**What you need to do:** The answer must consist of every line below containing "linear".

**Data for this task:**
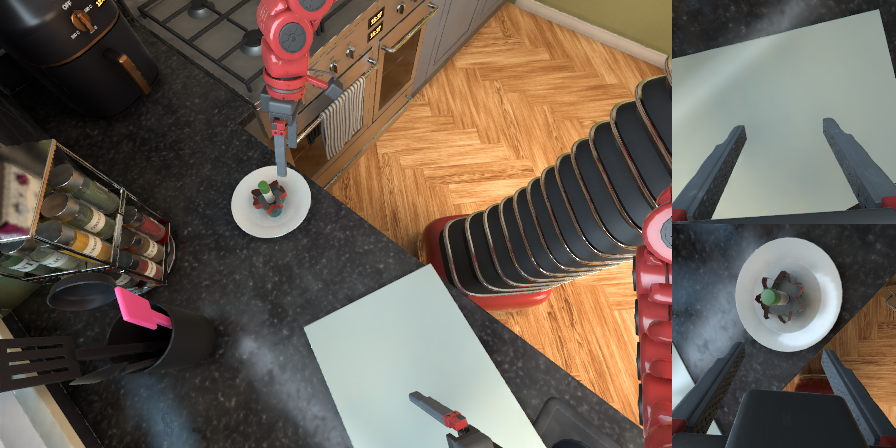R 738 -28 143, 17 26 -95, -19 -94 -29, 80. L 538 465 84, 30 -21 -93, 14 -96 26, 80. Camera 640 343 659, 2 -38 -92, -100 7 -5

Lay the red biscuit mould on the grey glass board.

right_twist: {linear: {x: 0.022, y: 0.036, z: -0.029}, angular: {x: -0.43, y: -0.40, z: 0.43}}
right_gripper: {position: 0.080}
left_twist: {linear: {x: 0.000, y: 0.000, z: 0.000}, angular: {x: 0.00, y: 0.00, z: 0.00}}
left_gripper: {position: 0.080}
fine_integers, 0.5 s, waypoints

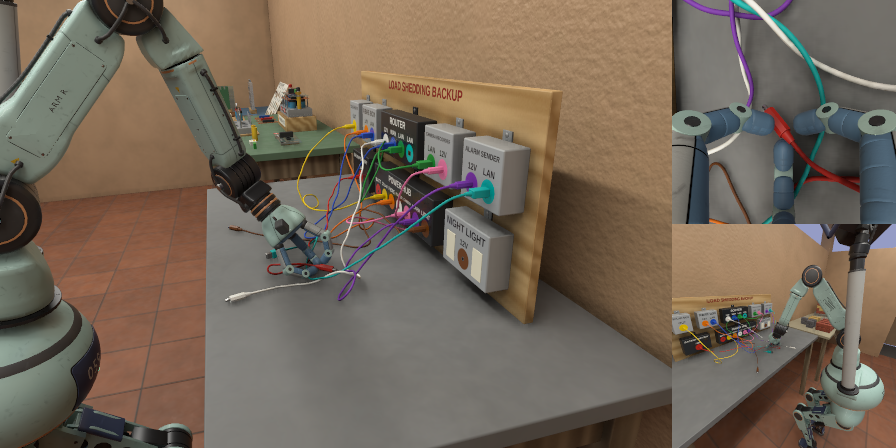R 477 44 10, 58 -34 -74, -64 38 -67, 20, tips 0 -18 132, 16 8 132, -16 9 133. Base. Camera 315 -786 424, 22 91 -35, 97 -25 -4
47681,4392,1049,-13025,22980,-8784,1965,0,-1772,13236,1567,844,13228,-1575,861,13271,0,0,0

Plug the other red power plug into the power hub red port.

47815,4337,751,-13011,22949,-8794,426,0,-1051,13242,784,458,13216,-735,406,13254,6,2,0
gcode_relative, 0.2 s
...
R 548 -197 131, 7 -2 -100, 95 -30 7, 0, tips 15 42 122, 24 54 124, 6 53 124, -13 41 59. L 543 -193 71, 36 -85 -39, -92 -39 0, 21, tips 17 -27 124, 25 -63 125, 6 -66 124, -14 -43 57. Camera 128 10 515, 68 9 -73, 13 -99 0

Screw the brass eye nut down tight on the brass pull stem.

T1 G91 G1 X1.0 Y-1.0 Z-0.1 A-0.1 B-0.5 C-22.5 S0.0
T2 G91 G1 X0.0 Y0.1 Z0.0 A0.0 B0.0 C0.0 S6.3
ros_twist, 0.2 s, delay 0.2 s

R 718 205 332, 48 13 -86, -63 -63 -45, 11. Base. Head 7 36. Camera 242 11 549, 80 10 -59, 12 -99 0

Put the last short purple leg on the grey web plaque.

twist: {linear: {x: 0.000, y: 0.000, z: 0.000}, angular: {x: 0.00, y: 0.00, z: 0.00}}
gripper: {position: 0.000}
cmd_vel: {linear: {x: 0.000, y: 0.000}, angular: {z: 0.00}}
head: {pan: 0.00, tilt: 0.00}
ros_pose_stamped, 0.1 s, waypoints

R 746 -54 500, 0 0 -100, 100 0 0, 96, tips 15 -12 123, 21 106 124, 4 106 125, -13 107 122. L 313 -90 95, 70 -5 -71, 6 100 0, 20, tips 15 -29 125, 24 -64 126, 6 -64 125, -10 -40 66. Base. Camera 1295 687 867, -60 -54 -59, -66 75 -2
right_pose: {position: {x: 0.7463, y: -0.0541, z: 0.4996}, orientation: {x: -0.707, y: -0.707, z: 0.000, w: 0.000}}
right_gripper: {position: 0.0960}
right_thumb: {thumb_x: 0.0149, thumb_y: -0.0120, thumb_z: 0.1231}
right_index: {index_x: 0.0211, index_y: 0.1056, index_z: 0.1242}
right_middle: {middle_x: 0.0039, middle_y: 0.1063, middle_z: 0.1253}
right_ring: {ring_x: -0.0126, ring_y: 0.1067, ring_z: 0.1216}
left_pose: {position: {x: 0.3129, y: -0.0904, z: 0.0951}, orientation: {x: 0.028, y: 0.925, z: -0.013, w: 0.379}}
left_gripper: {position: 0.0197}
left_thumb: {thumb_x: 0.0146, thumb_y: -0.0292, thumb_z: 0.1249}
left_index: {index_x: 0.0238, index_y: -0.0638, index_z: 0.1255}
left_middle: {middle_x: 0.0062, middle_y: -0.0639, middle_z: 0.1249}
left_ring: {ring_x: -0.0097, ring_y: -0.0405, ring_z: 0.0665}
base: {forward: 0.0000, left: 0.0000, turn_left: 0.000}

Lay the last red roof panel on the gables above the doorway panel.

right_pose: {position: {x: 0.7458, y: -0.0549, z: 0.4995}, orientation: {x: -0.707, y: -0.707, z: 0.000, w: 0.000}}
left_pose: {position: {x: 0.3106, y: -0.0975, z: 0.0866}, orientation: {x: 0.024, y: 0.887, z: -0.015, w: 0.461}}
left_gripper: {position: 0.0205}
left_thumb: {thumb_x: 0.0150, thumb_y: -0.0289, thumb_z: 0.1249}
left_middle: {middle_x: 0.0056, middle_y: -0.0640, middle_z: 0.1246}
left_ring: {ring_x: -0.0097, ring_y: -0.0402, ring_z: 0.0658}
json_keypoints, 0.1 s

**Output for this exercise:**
right_twist: {linear: {x: 0.022, y: 0.036, z: -0.029}, angular: {x: -0.43, y: -0.40, z: 0.43}}
left_twist: {linear: {x: 0.000, y: 0.000, z: 0.000}, angular: {x: 0.00, y: 0.00, z: 0.00}}
twist: {linear: {x: 0.000, y: 0.000, z: 0.000}, angular: {x: 0.00, y: 0.00, z: 0.00}}
cmd_vel: {linear: {x: 0.000, y: 0.000}, angular: {z: 0.00}}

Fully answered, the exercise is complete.